No entanto, e apesar do agradecimento generalizado a Biden, nem todos as figuras indultadas se congratulam com a decisão. É disso exemplo o ex-congressista republicana Adam Kinzinger, do Illinois. “Assim que alguém recebe um indulto, parece que é culpado de algo”, disse Kinzinger, este mês, à CNN. “Não sou culpado de nada além de desvendar a verdade ao povo americano e, no processo, envergonhar Donald Trump”, acrescentou.

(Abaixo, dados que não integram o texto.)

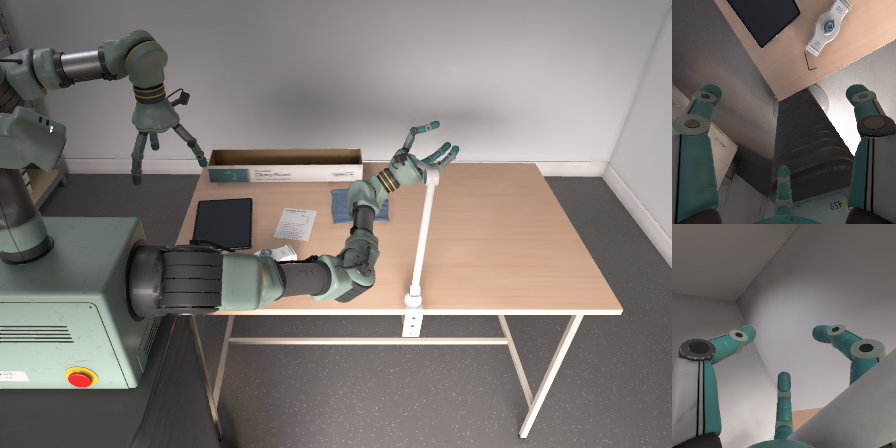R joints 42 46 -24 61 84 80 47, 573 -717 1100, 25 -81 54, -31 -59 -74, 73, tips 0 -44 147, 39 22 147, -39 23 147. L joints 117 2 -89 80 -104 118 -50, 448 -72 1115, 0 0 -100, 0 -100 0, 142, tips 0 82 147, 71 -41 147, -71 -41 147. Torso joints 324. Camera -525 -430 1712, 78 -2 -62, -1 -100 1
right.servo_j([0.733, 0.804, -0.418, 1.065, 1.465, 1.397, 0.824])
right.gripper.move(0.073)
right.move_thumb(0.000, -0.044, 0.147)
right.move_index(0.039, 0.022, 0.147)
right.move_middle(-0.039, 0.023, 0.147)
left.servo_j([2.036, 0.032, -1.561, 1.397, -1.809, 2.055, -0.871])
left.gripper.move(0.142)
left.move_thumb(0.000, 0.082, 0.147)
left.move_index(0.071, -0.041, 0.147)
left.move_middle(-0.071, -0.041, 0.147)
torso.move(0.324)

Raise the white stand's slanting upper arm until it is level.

Também há alguns dias, o senador democrata Adam B. Schiff, da Califórnia (e que também fez parte do comité do Congresso que investigou o ataque de 6 de janeiro de 2021) se tinha mostrado contra um eventual indulto preventivo, defendendo que “seria um precedente errado”. “Não quero ver cada presidente, daqui em diante, que sai a conceder uma ampla categoria de indultos aos membros de sua administração”, realçou.
Este é mais um conjunto de indultos concedidos por Biden na parte final do seu mandato. Em dezembro, o presidente cessante tinha comutado as penas de cerca de 1500 pessoas, retirando-as da prisão. Ao mesmo tempo, também concedeu indulto a 39 pessoas condenadas por crimes não violentos. Duas semanas antes, Biden tinha concedido um perdão ao próprio filho Hunter, que tinha sido condenado por posse de arma ilegal e evasão fiscal, numa decisão fortemente condenada por democratas e republicanos — e que pode ter sido uma resposta à ameaça que Trump fizera, de nomear um procurador especial apenas para investigar Biden e a sua família.
Mais recentemente, há três dias, o Presidente cessante concedeu mais de 2.500 indultos a pessoas condenadas por crimes não violentos relacionados com drogas.